Figure 3Figure 3: Agent-Oriented Architecture

For each request from any client, regardless of whether it has a user interface, the agent constructs a custom response based on latest and most relevant information available. In fact, requests to the agent can come from anywhere (i.e., they follow an event-driven pattern). The agent’s underspecification means that it doesn’t know ahead of time what behavior it must exhibit, but it does know how to find the information it needs in order to determine that behavior – and it does that by following hyperlinks, as per HATEOAS. In other words, the goal-oriented agent resolves URIs recursively in order to gather and execute the information it needs – a particularly concise example of fully automated HATEOAS in action.

The Benefits of AOA

An earlier Loosely-Coupled newsletter explained that if you follow REST, you’re unable to accept out-of-band metadata or business context outside of the hypermedia. Agent-Oriented Architecture, however, solves these problems, because the agent is free to fetch whatever it needs to complete the request, since it treats all entities – metadata, data, code, etc. – as resources. In other words, the agent serves as a RESTful client, even when the software client does not. What was out-of-band for REST isn’t out-of-band for AOA. Everything is on the table.

The true power of AOA, though, lies in how it resolves the fundamental challenge of static APIs. Whether they be Web Services, RESTful APIs, or some other type of loosely-coupled interface, every approach to software integration today suffers from the fact that interactions tend to break when API contract metadata change.

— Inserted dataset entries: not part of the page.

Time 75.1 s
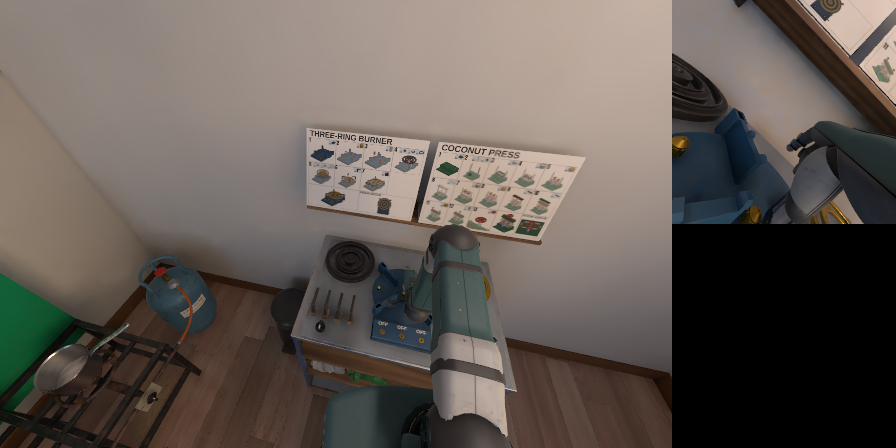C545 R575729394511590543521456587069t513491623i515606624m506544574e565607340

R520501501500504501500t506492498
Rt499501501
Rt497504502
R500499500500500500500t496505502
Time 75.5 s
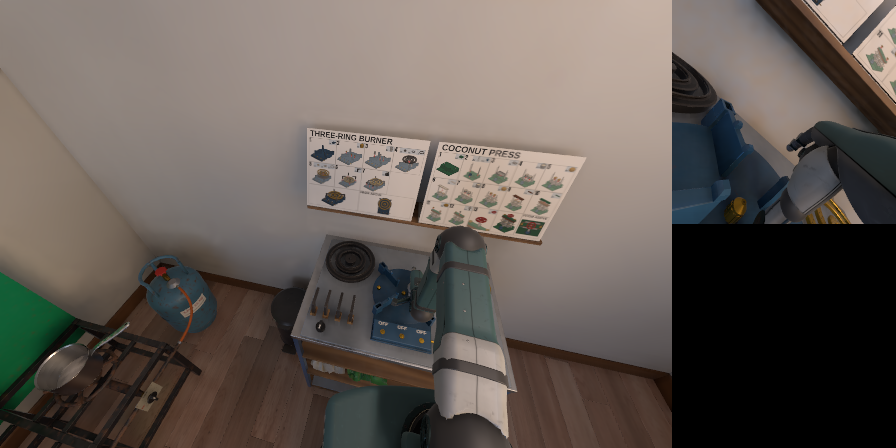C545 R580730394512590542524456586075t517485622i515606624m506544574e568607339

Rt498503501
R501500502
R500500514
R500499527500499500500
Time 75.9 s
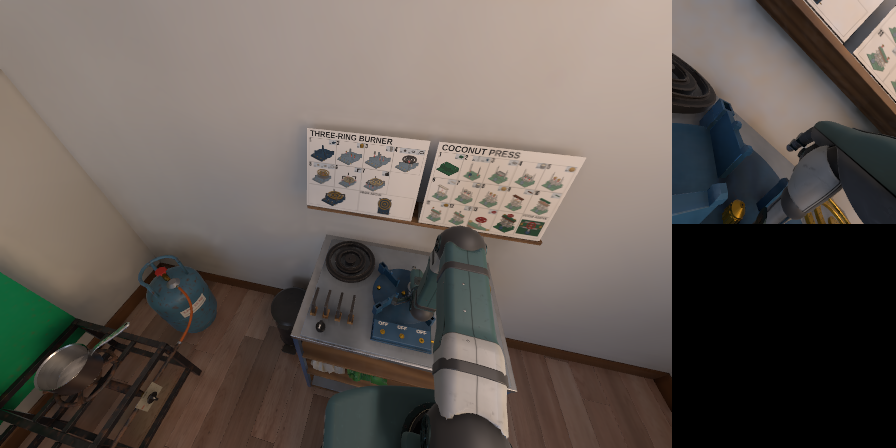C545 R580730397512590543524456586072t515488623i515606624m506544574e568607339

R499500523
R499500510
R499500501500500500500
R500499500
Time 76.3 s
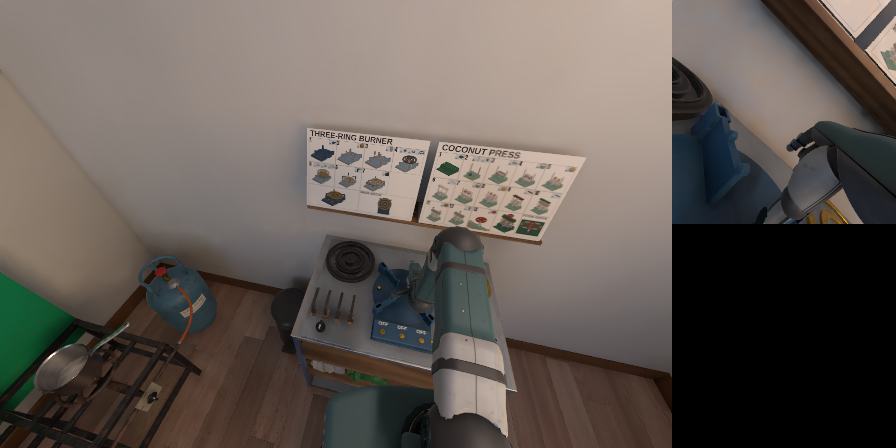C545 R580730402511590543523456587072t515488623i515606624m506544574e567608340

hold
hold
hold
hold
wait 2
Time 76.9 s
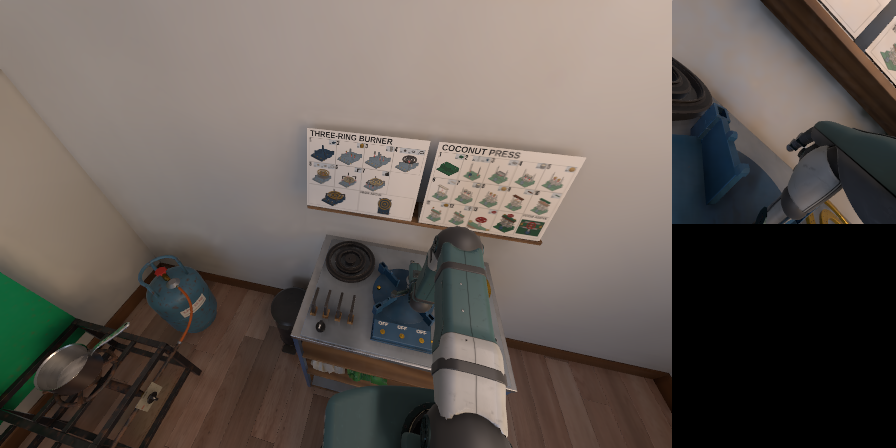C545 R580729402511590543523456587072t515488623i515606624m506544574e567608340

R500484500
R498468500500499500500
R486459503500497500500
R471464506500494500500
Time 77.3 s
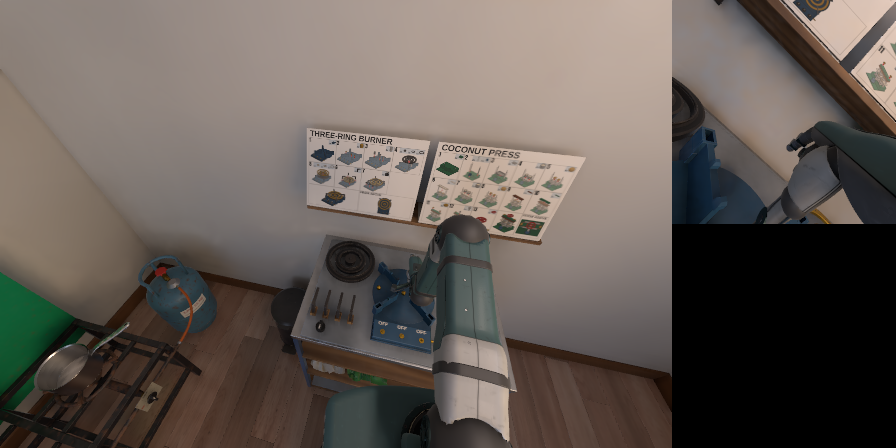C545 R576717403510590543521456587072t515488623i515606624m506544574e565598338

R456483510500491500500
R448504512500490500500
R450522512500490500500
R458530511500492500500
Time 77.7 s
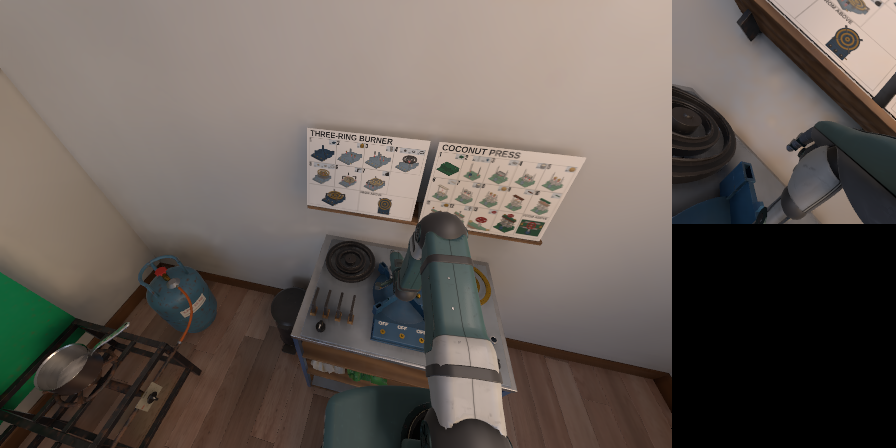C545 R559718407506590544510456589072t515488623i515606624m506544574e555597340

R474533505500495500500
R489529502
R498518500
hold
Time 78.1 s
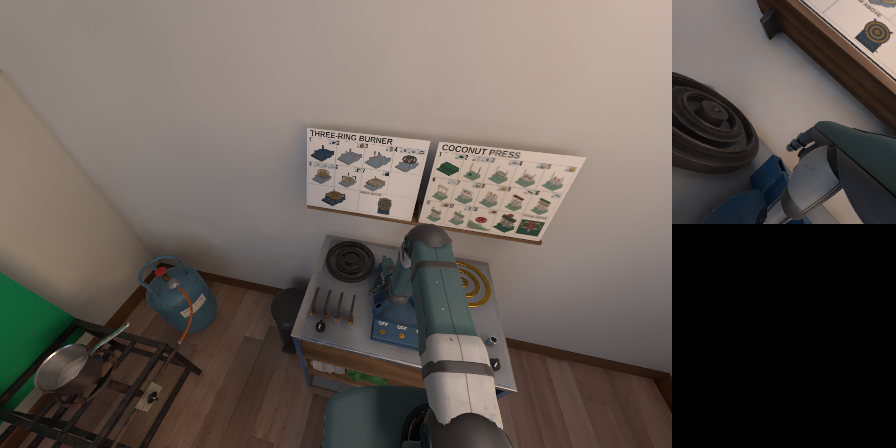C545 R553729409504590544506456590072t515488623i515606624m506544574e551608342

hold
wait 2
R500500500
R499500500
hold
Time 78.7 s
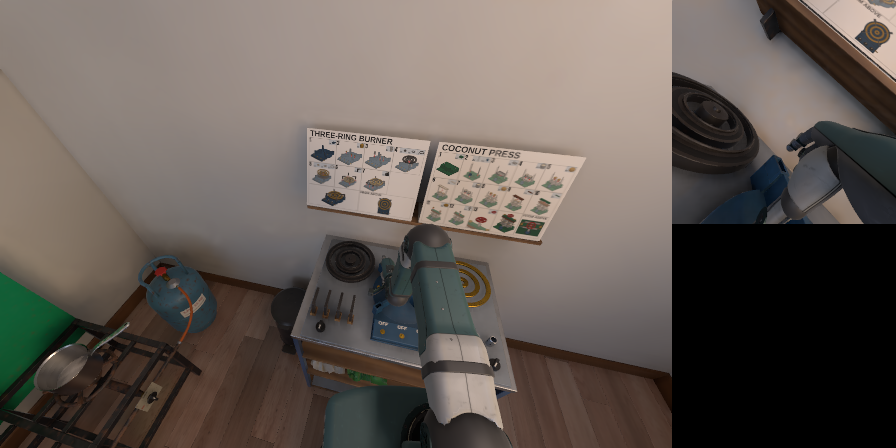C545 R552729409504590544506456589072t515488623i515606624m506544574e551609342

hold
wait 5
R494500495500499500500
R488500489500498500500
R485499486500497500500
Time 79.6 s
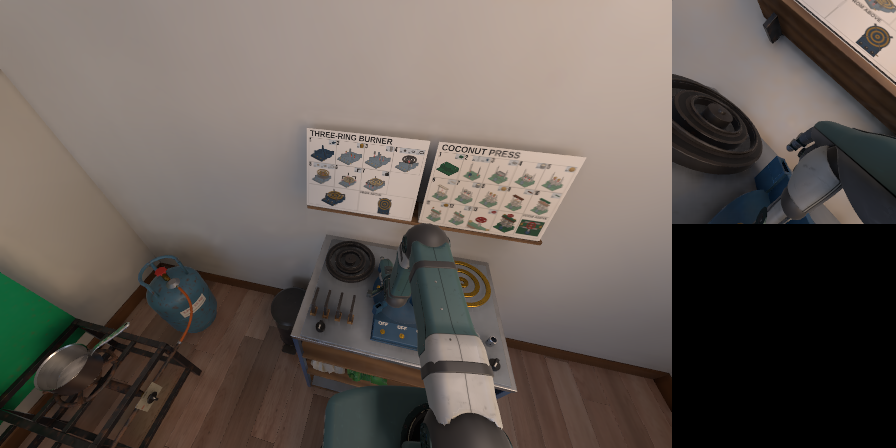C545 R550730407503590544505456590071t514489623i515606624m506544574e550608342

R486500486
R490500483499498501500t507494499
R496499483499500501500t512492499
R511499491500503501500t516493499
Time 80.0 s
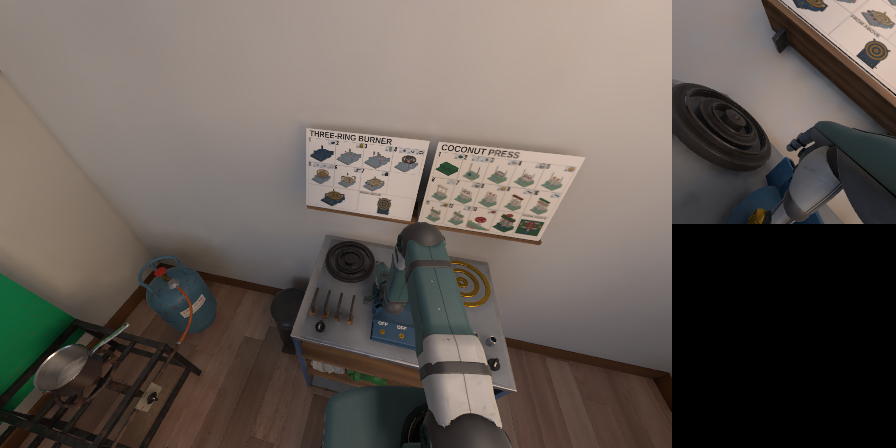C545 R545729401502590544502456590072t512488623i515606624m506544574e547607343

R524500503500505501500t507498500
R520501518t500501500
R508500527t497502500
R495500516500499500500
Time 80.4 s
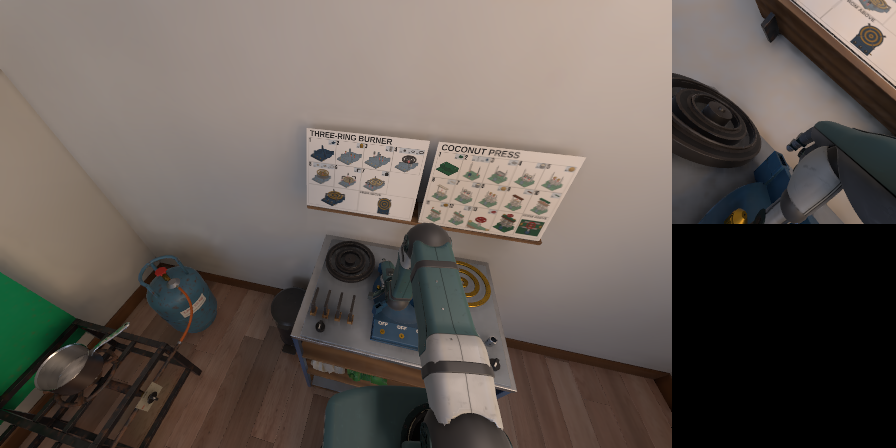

By adding an intelligent agent to the mix, we’re able to resolve differences in interaction context between disparate software endpoints dynamically and in real time. Far more than a traditional broker, which must rely on static transformation logic to resolve endpoint differences, the agent must be able to interpret metadata, as well as policies, rules, and the underlying data themselves to create real time interactions that maintain the business context – an example of dynamic coupling, a central principle to AOA.

Dynamic coupling, therefore, represents a paradigm shift in how to build and utilize APIs. Up to this point in time, the focus of both SOA and REST has been on building loosely-coupled interfaces: static, contracted interfaces specified by WSDL and various policy metadata when those interfaces are Web Services, or Internet Media Types and related metadata for RESTful interactions. Neither approach deals well with change. AOA, in contrast, relies upon dynamic coupling that responds automatically to change, since the agent interprets current metadata for every interaction in real time.